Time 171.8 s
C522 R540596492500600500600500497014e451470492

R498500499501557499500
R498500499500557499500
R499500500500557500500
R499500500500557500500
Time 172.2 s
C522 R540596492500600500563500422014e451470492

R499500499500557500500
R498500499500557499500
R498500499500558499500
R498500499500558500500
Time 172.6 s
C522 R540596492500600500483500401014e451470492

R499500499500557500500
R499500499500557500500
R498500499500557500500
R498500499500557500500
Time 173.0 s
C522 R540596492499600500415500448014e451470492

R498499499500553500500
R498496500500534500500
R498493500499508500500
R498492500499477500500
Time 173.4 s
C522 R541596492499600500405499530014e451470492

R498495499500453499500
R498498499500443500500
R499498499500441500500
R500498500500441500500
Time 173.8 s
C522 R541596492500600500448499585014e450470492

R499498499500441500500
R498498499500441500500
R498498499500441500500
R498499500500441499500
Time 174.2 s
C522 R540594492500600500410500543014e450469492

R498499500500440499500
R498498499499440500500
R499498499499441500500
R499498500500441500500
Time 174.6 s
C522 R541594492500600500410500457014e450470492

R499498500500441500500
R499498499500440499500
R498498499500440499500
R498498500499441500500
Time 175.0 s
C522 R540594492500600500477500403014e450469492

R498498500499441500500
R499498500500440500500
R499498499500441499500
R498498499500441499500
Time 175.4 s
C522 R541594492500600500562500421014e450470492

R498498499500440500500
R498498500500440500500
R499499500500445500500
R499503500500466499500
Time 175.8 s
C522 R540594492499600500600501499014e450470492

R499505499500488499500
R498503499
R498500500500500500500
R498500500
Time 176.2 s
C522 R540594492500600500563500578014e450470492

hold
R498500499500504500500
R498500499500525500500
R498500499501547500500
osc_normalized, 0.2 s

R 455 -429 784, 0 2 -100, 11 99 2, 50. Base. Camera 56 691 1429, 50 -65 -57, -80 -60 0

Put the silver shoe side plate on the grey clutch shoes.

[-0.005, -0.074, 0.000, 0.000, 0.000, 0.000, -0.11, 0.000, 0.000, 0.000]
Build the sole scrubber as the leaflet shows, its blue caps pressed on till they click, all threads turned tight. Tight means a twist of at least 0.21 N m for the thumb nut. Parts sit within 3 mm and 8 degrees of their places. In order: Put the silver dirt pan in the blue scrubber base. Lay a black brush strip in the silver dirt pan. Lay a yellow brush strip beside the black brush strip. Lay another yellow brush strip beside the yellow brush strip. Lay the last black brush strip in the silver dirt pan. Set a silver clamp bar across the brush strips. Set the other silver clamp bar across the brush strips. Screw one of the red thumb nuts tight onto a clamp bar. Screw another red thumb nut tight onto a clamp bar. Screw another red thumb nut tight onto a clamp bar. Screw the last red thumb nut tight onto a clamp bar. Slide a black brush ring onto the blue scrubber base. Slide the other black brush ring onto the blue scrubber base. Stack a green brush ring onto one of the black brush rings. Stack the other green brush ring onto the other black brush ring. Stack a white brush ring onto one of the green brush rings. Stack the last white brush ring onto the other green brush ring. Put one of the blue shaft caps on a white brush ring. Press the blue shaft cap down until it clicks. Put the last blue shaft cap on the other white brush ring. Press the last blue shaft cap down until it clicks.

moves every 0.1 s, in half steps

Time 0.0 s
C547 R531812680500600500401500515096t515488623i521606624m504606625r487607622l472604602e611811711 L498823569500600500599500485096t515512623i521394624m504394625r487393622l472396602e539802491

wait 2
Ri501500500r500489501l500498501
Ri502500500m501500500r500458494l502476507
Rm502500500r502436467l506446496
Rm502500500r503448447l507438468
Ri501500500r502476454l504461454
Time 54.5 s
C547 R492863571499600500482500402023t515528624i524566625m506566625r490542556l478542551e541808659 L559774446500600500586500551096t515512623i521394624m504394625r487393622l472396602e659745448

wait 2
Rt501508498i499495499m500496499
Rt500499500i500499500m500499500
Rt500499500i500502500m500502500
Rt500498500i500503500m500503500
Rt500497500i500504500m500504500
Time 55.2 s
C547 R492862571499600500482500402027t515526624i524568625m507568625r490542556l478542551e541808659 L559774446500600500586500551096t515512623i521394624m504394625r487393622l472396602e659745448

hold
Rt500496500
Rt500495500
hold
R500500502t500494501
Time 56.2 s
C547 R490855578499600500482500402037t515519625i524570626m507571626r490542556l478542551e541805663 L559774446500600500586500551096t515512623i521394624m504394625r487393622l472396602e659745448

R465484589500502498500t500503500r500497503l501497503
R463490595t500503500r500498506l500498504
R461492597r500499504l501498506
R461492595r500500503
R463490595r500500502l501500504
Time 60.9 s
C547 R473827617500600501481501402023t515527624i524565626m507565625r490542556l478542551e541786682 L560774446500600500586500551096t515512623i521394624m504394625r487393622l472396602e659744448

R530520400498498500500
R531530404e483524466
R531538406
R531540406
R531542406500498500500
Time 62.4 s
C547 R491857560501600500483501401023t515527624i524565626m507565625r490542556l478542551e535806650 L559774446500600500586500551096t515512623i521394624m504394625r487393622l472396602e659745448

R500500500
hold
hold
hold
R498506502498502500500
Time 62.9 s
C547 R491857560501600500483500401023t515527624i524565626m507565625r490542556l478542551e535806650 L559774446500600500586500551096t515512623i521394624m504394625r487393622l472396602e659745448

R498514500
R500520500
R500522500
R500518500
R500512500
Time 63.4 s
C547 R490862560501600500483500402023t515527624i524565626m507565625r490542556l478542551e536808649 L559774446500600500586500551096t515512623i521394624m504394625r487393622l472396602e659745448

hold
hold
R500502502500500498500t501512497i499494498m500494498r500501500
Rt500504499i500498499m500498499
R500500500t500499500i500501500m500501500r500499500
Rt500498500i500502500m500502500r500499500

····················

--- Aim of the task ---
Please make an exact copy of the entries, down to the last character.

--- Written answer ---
Time 171.8 s
C522 R540596492500600500600500497014e451470492

R498500499501557499500
R498500499500557499500
R499500500500557500500
R499500500500557500500
Time 172.2 s
C522 R540596492500600500563500422014e451470492

R499500499500557500500
R498500499500557499500
R498500499500558499500
R498500499500558500500
Time 172.6 s
C522 R540596492500600500483500401014e451470492

R499500499500557500500
R499500499500557500500
R498500499500557500500
R498500499500557500500
Time 173.0 s
C522 R540596492499600500415500448014e451470492

R498499499500553500500
R498496500500534500500
R498493500499508500500
R498492500499477500500
Time 173.4 s
C522 R541596492499600500405499530014e451470492

R498495499500453499500
R498498499500443500500
R499498499500441500500
R500498500500441500500
Time 173.8 s
C522 R541596492500600500448499585014e450470492

R499498499500441500500
R498498499500441500500
R498498499500441500500
R498499500500441499500
Time 174.2 s
C522 R540594492500600500410500543014e450469492

R498499500500440499500
R498498499499440500500
R499498499499441500500
R499498500500441500500
Time 174.6 s
C522 R541594492500600500410500457014e450470492

R499498500500441500500
R499498499500440499500
R498498499500440499500
R498498500499441500500
Time 175.0 s
C522 R540594492500600500477500403014e450469492

R498498500499441500500
R499498500500440500500
R499498499500441499500
R498498499500441499500
Time 175.4 s
C522 R541594492500600500562500421014e450470492

R498498499500440500500
R498498500500440500500
R499499500500445500500
R499503500500466499500
Time 175.8 s
C522 R540594492499600500600501499014e450470492

R499505499500488499500
R498503499
R498500500500500500500
R498500500
Time 176.2 s
C522 R540594492500600500563500578014e450470492

hold
R498500499500504500500
R498500499500525500500
R498500499501547500500
osc_normalized, 0.2 s

R 455 -429 784, 0 2 -100, 11 99 2, 50. Base. Camera 56 691 1429, 50 -65 -57, -80 -60 0

Put the silver shoe side plate on the grey clutch shoes.

[-0.005, -0.074, 0.000, 0.000, 0.000, 0.000, -0.11, 0.000, 0.000, 0.000]
Build the sole scrubber as the leaflet shows, its blue caps pressed on till they click, all threads turned tight. Tight means a twist of at least 0.21 N m for the thumb nut. Parts sit within 3 mm and 8 degrees of their places. In order: Put the silver dirt pan in the blue scrubber base. Lay a black brush strip in the silver dirt pan. Lay a yellow brush strip beside the black brush strip. Lay another yellow brush strip beside the yellow brush strip. Lay the last black brush strip in the silver dirt pan. Set a silver clamp bar across the brush strips. Set the other silver clamp bar across the brush strips. Screw one of the red thumb nuts tight onto a clamp bar. Screw another red thumb nut tight onto a clamp bar. Screw another red thumb nut tight onto a clamp bar. Screw the last red thumb nut tight onto a clamp bar. Slide a black brush ring onto the blue scrubber base. Slide the other black brush ring onto the blue scrubber base. Stack a green brush ring onto one of the black brush rings. Stack the other green brush ring onto the other black brush ring. Stack a white brush ring onto one of the green brush rings. Stack the last white brush ring onto the other green brush ring. Put one of the blue shaft caps on a white brush ring. Press the blue shaft cap down until it clicks. Put the last blue shaft cap on the other white brush ring. Press the last blue shaft cap down until it clicks.

moves every 0.1 s, in half steps

Time 0.0 s
C547 R531812680500600500401500515096t515488623i521606624m504606625r487607622l472604602e611811711 L498823569500600500599500485096t515512623i521394624m504394625r487393622l472396602e539802491

wait 2
Ri501500500r500489501l500498501
Ri502500500m501500500r500458494l502476507
Rm502500500r502436467l506446496
Rm502500500r503448447l507438468
Ri501500500r502476454l504461454
Time 54.5 s
C547 R492863571499600500482500402023t515528624i524566625m506566625r490542556l478542551e541808659 L559774446500600500586500551096t515512623i521394624m504394625r487393622l472396602e659745448

wait 2
Rt501508498i499495499m500496499
Rt500499500i500499500m500499500
Rt500499500i500502500m500502500
Rt500498500i500503500m500503500
Rt500497500i500504500m500504500
Time 55.2 s
C547 R492862571499600500482500402027t515526624i524568625m507568625r490542556l478542551e541808659 L559774446500600500586500551096t515512623i521394624m504394625r487393622l472396602e659745448

hold
Rt500496500
Rt500495500
hold
R500500502t500494501
Time 56.2 s
C547 R490855578499600500482500402037t515519625i524570626m507571626r490542556l478542551e541805663 L559774446500600500586500551096t515512623i521394624m504394625r487393622l472396602e659745448

R465484589500502498500t500503500r500497503l501497503
R463490595t500503500r500498506l500498504
R461492597r500499504l501498506
R461492595r500500503
R463490595r500500502l501500504
Time 60.9 s
C547 R473827617500600501481501402023t515527624i524565626m507565625r490542556l478542551e541786682 L560774446500600500586500551096t515512623i521394624m504394625r487393622l472396602e659744448

R530520400498498500500
R531530404e483524466
R531538406
R531540406
R531542406500498500500
Time 62.4 s
C547 R491857560501600500483501401023t515527624i524565626m507565625r490542556l478542551e535806650 L559774446500600500586500551096t515512623i521394624m504394625r487393622l472396602e659745448

R500500500
hold
hold
hold
R498506502498502500500
Time 62.9 s
C547 R491857560501600500483500401023t515527624i524565626m507565625r490542556l478542551e535806650 L559774446500600500586500551096t515512623i521394624m504394625r487393622l472396602e659745448

R498514500
R500520500
R500522500
R500518500
R500512500
Time 63.4 s
C547 R490862560501600500483500402023t515527624i524565626m507565625r490542556l478542551e536808649 L559774446500600500586500551096t515512623i521394624m504394625r487393622l472396602e659745448

hold
hold
R500502502500500498500t501512497i499494498m500494498r500501500
Rt500504499i500498499m500498499
R500500500t500499500i500501500m500501500r500499500
Rt500498500i500502500m500502500r500499500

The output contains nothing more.